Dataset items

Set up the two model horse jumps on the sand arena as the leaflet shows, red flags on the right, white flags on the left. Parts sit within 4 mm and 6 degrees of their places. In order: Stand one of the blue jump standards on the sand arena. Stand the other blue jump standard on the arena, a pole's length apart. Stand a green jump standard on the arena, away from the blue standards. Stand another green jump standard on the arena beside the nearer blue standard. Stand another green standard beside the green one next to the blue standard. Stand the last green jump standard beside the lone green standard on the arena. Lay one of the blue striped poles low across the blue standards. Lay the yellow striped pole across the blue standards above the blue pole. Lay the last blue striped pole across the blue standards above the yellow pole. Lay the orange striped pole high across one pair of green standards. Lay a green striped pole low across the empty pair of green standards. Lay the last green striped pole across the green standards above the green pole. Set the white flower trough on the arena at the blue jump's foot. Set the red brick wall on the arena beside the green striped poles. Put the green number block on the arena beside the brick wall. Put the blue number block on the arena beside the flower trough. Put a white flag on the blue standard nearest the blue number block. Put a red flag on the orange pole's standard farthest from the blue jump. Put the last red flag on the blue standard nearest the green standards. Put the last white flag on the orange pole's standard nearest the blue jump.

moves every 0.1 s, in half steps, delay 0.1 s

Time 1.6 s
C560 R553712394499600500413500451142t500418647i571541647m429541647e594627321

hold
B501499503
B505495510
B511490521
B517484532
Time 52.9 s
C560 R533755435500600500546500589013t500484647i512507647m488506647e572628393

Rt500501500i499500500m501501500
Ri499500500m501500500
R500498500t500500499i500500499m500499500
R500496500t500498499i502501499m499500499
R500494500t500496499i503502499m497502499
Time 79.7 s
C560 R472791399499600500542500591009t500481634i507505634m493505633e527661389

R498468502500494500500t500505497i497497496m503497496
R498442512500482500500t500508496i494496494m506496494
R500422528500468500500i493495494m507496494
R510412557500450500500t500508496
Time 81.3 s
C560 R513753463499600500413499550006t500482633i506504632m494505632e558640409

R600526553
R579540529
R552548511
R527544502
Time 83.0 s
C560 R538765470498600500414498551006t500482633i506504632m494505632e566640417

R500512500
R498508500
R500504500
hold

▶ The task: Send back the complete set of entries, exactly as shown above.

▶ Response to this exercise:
Set up the two model horse jumps on the sand arena as the leaflet shows, red flags on the right, white flags on the left. Parts sit within 4 mm and 6 degrees of their places. In order: Stand one of the blue jump standards on the sand arena. Stand the other blue jump standard on the arena, a pole's length apart. Stand a green jump standard on the arena, away from the blue standards. Stand another green jump standard on the arena beside the nearer blue standard. Stand another green standard beside the green one next to the blue standard. Stand the last green jump standard beside the lone green standard on the arena. Lay one of the blue striped poles low across the blue standards. Lay the yellow striped pole across the blue standards above the blue pole. Lay the last blue striped pole across the blue standards above the yellow pole. Lay the orange striped pole high across one pair of green standards. Lay a green striped pole low across the empty pair of green standards. Lay the last green striped pole across the green standards above the green pole. Set the white flower trough on the arena at the blue jump's foot. Set the red brick wall on the arena beside the green striped poles. Put the green number block on the arena beside the brick wall. Put the blue number block on the arena beside the flower trough. Put a white flag on the blue standard nearest the blue number block. Put a red flag on the orange pole's standard farthest from the blue jump. Put the last red flag on the blue standard nearest the green standards. Put the last white flag on the orange pole's standard nearest the blue jump.

moves every 0.1 s, in half steps, delay 0.1 s

Time 1.6 s
C560 R553712394499600500413500451142t500418647i571541647m429541647e594627321

hold
B501499503
B505495510
B511490521
B517484532
Time 52.9 s
C560 R533755435500600500546500589013t500484647i512507647m488506647e572628393

Rt500501500i499500500m501501500
Ri499500500m501500500
R500498500t500500499i500500499m500499500
R500496500t500498499i502501499m499500499
R500494500t500496499i503502499m497502499
Time 79.7 s
C560 R472791399499600500542500591009t500481634i507505634m493505633e527661389

R498468502500494500500t500505497i497497496m503497496
R498442512500482500500t500508496i494496494m506496494
R500422528500468500500i493495494m507496494
R510412557500450500500t500508496
Time 81.3 s
C560 R513753463499600500413499550006t500482633i506504632m494505632e558640409

R600526553
R579540529
R552548511
R527544502
Time 83.0 s
C560 R538765470498600500414498551006t500482633i506504632m494505632e566640417

R500512500
R498508500
R500504500
hold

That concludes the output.